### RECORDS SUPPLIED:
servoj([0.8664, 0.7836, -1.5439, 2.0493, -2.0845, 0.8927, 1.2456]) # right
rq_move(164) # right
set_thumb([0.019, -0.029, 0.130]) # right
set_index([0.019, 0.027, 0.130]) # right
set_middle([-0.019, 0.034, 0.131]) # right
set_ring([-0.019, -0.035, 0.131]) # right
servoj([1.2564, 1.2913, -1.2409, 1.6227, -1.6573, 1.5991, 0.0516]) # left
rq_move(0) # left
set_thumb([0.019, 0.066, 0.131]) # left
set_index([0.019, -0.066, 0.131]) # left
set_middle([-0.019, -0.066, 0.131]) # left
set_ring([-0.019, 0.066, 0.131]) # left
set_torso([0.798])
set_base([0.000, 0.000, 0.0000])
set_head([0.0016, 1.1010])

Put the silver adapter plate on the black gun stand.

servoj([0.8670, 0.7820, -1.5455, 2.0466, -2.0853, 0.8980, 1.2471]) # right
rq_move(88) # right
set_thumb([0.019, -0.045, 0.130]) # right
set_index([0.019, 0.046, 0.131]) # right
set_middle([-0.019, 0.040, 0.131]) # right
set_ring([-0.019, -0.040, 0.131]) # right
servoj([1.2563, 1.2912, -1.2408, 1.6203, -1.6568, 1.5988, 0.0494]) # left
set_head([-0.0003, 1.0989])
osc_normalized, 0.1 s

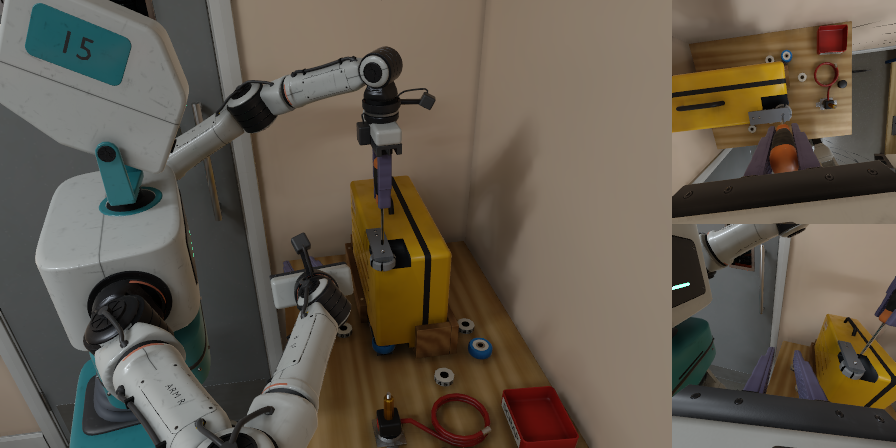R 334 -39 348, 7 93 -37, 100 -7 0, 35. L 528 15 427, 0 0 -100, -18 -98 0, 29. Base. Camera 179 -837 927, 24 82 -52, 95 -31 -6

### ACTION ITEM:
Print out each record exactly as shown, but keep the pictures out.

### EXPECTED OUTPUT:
servoj([0.8664, 0.7836, -1.5439, 2.0493, -2.0845, 0.8927, 1.2456]) # right
rq_move(164) # right
set_thumb([0.019, -0.029, 0.130]) # right
set_index([0.019, 0.027, 0.130]) # right
set_middle([-0.019, 0.034, 0.131]) # right
set_ring([-0.019, -0.035, 0.131]) # right
servoj([1.2564, 1.2913, -1.2409, 1.6227, -1.6573, 1.5991, 0.0516]) # left
rq_move(0) # left
set_thumb([0.019, 0.066, 0.131]) # left
set_index([0.019, -0.066, 0.131]) # left
set_middle([-0.019, -0.066, 0.131]) # left
set_ring([-0.019, 0.066, 0.131]) # left
set_torso([0.798])
set_base([0.000, 0.000, 0.0000])
set_head([0.0016, 1.1010])

Put the silver adapter plate on the black gun stand.

servoj([0.8670, 0.7820, -1.5455, 2.0466, -2.0853, 0.8980, 1.2471]) # right
rq_move(88) # right
set_thumb([0.019, -0.045, 0.130]) # right
set_index([0.019, 0.046, 0.131]) # right
set_middle([-0.019, 0.040, 0.131]) # right
set_ring([-0.019, -0.040, 0.131]) # right
servoj([1.2563, 1.2912, -1.2408, 1.6203, -1.6568, 1.5988, 0.0494]) # left
set_head([-0.0003, 1.0989])
osc_normalized, 0.1 s

R 334 -39 348, 7 93 -37, 100 -7 0, 35. L 528 15 427, 0 0 -100, -18 -98 0, 29. Base. Camera 179 -837 927, 24 82 -52, 95 -31 -6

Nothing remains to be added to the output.